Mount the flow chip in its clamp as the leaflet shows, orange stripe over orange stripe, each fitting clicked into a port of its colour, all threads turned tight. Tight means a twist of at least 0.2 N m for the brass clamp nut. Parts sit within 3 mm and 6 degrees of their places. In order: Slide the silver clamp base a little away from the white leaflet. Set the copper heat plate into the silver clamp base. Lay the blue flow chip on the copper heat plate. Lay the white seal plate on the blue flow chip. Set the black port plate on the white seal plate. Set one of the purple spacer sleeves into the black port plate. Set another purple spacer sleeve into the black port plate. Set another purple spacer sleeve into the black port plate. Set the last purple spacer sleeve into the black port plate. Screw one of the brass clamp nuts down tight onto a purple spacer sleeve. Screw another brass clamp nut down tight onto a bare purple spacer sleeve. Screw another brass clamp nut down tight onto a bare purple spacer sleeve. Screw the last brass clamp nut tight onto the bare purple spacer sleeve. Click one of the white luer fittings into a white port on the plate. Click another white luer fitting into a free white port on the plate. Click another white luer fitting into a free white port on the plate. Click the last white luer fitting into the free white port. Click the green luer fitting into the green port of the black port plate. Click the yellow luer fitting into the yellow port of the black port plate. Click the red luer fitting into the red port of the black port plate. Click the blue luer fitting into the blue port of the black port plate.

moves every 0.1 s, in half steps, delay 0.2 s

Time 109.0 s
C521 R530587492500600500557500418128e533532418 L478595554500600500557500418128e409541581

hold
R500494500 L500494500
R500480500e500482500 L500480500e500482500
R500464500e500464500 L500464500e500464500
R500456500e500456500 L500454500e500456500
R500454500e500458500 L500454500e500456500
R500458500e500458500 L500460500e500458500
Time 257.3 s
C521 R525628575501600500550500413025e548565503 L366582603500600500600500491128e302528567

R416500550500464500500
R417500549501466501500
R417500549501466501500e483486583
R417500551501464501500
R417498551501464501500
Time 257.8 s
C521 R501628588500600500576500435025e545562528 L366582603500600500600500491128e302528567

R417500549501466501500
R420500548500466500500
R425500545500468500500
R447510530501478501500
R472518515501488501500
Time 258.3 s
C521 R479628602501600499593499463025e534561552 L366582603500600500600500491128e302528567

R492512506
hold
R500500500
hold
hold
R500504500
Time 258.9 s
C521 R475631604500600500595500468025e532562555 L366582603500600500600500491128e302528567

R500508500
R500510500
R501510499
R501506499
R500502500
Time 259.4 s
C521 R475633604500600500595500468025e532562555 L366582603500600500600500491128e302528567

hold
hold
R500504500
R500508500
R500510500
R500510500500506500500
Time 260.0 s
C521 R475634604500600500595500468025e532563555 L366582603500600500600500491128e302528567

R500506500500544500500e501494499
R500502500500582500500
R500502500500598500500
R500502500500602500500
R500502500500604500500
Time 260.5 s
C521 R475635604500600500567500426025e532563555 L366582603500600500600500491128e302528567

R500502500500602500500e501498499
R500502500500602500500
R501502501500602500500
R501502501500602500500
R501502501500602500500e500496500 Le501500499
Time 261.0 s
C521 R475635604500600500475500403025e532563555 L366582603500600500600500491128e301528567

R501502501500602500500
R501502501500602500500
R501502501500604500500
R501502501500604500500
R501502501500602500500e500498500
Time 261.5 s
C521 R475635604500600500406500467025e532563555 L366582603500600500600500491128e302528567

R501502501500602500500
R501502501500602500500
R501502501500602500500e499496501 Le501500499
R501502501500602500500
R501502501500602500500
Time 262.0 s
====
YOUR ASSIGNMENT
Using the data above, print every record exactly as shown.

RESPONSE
Mount the flow chip in its clamp as the leaflet shows, orange stripe over orange stripe, each fitting clicked into a port of its colour, all threads turned tight. Tight means a twist of at least 0.2 N m for the brass clamp nut. Parts sit within 3 mm and 6 degrees of their places. In order: Slide the silver clamp base a little away from the white leaflet. Set the copper heat plate into the silver clamp base. Lay the blue flow chip on the copper heat plate. Lay the white seal plate on the blue flow chip. Set the black port plate on the white seal plate. Set one of the purple spacer sleeves into the black port plate. Set another purple spacer sleeve into the black port plate. Set another purple spacer sleeve into the black port plate. Set the last purple spacer sleeve into the black port plate. Screw one of the brass clamp nuts down tight onto a purple spacer sleeve. Screw another brass clamp nut down tight onto a bare purple spacer sleeve. Screw another brass clamp nut down tight onto a bare purple spacer sleeve. Screw the last brass clamp nut tight onto the bare purple spacer sleeve. Click one of the white luer fittings into a white port on the plate. Click another white luer fitting into a free white port on the plate. Click another white luer fitting into a free white port on the plate. Click the last white luer fitting into the free white port. Click the green luer fitting into the green port of the black port plate. Click the yellow luer fitting into the yellow port of the black port plate. Click the red luer fitting into the red port of the black port plate. Click the blue luer fitting into the blue port of the black port plate.

moves every 0.1 s, in half steps, delay 0.2 s

Time 109.0 s
C521 R530587492500600500557500418128e533532418 L478595554500600500557500418128e409541581

hold
R500494500 L500494500
R500480500e500482500 L500480500e500482500
R500464500e500464500 L500464500e500464500
R500456500e500456500 L500454500e500456500
R500454500e500458500 L500454500e500456500
R500458500e500458500 L500460500e500458500
Time 257.3 s
C521 R525628575501600500550500413025e548565503 L366582603500600500600500491128e302528567

R416500550500464500500
R417500549501466501500
R417500549501466501500e483486583
R417500551501464501500
R417498551501464501500
Time 257.8 s
C521 R501628588500600500576500435025e545562528 L366582603500600500600500491128e302528567

R417500549501466501500
R420500548500466500500
R425500545500468500500
R447510530501478501500
R472518515501488501500
Time 258.3 s
C521 R479628602501600499593499463025e534561552 L366582603500600500600500491128e302528567

R492512506
hold
R500500500
hold
hold
R500504500
Time 258.9 s
C521 R475631604500600500595500468025e532562555 L366582603500600500600500491128e302528567

R500508500
R500510500
R501510499
R501506499
R500502500
Time 259.4 s
C521 R475633604500600500595500468025e532562555 L366582603500600500600500491128e302528567

hold
hold
R500504500
R500508500
R500510500
R500510500500506500500
Time 260.0 s
C521 R475634604500600500595500468025e532563555 L366582603500600500600500491128e302528567

R500506500500544500500e501494499
R500502500500582500500
R500502500500598500500
R500502500500602500500
R500502500500604500500
Time 260.5 s
C521 R475635604500600500567500426025e532563555 L366582603500600500600500491128e302528567

R500502500500602500500e501498499
R500502500500602500500
R501502501500602500500
R501502501500602500500
R501502501500602500500e500496500 Le501500499
Time 261.0 s
C521 R475635604500600500475500403025e532563555 L366582603500600500600500491128e301528567

R501502501500602500500
R501502501500602500500
R501502501500604500500
R501502501500604500500
R501502501500602500500e500498500
Time 261.5 s
C521 R475635604500600500406500467025e532563555 L366582603500600500600500491128e302528567

R501502501500602500500
R501502501500602500500
R501502501500602500500e499496501 Le501500499
R501502501500602500500
R501502501500602500500
Time 262.0 s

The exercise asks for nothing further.